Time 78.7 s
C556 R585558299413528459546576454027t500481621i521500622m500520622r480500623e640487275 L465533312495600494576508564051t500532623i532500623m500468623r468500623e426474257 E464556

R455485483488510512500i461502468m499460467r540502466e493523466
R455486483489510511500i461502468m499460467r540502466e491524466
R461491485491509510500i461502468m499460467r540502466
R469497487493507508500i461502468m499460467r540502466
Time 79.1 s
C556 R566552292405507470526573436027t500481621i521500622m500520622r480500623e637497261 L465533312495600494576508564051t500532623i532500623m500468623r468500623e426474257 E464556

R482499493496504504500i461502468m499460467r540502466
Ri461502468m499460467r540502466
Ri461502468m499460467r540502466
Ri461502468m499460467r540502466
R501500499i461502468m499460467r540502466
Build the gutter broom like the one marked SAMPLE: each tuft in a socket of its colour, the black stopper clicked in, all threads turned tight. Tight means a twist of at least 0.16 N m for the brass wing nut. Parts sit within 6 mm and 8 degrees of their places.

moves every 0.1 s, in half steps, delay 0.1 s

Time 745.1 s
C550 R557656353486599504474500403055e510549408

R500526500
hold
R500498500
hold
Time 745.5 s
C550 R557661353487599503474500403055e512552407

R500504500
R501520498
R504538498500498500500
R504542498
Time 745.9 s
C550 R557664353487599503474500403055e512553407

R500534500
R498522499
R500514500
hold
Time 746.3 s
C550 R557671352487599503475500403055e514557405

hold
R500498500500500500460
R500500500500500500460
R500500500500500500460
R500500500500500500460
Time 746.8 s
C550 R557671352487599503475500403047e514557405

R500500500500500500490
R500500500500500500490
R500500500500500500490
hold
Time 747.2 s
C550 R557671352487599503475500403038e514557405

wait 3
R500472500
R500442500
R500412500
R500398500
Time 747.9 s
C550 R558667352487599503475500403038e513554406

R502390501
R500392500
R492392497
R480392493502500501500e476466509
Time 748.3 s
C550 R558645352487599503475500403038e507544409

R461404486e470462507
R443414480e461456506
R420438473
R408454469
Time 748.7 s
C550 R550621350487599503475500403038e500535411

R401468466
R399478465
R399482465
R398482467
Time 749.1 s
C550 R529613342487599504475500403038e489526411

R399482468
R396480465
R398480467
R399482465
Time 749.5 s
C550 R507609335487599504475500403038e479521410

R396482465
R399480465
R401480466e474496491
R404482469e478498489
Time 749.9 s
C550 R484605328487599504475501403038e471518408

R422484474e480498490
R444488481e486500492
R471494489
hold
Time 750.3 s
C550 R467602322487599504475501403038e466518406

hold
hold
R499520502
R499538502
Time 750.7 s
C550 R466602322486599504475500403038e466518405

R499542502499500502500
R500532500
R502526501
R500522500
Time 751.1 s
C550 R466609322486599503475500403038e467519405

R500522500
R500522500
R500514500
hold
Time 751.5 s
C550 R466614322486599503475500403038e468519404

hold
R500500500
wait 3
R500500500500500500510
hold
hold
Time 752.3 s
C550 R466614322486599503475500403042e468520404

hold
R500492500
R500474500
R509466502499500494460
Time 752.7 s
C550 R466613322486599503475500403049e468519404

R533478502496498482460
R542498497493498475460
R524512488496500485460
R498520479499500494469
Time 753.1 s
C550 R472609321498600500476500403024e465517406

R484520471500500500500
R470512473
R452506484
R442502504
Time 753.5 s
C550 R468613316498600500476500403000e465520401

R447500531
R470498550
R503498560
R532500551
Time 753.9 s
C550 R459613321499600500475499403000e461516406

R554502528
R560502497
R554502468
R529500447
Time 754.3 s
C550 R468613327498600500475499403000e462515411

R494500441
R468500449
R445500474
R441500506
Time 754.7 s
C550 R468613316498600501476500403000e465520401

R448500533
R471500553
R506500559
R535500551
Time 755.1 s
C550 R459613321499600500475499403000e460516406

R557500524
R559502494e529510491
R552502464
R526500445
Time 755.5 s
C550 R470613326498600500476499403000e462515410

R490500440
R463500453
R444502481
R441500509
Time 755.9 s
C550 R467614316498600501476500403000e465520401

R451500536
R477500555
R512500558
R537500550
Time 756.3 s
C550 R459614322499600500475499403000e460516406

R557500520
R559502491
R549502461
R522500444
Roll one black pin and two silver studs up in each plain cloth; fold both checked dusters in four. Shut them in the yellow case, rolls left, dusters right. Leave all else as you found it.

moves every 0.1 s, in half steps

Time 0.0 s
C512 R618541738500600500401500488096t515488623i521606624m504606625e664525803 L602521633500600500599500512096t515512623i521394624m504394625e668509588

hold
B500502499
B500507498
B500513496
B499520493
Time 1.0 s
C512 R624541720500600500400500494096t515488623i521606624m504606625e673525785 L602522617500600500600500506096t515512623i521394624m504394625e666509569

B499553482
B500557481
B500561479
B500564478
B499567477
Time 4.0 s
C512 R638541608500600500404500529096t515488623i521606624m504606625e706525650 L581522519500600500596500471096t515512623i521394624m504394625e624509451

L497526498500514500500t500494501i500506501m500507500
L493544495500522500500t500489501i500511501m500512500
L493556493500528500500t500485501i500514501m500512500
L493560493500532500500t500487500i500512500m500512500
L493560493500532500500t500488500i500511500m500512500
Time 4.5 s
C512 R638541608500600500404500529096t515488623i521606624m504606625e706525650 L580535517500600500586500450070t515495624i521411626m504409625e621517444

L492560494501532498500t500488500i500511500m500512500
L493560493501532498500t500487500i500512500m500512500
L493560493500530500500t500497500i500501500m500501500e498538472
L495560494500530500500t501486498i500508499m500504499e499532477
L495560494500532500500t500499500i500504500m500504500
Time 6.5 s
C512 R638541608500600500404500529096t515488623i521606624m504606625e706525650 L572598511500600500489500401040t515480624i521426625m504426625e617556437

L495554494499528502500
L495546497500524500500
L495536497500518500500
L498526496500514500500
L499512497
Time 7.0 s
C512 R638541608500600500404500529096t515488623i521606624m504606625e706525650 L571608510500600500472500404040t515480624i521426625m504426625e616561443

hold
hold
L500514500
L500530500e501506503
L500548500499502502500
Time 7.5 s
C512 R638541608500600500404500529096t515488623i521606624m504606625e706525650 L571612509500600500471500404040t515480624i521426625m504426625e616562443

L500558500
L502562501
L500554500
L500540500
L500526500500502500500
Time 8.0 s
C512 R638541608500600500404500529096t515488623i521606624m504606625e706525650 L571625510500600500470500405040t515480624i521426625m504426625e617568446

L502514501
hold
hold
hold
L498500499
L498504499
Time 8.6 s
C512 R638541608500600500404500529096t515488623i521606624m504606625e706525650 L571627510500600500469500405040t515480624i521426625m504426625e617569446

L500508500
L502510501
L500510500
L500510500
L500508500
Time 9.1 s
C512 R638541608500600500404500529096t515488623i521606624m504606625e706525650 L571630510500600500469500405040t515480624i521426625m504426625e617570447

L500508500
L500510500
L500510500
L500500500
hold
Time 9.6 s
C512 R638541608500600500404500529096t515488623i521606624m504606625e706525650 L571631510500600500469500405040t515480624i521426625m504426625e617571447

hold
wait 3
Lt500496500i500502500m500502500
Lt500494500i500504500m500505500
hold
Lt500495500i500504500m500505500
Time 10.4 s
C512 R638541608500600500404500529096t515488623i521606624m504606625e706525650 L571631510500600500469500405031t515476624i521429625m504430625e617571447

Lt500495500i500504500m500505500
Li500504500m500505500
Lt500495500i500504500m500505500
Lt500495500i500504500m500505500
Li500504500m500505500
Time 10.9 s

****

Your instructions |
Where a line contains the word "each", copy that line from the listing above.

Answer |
Build the gutter broom like the one marked SAMPLE: each tuft in a socket of its colour, the black stopper clicked in, all threads turned tight. Tight means a twist of at least 0.16 N m for the brass wing nut. Parts sit within 6 mm and 8 degrees of their places.
Roll one black pin and two silver studs up in each plain cloth; fold both checked dusters in four. Shut them in the yellow case, rolls left, dusters right. Leave all else as you found it.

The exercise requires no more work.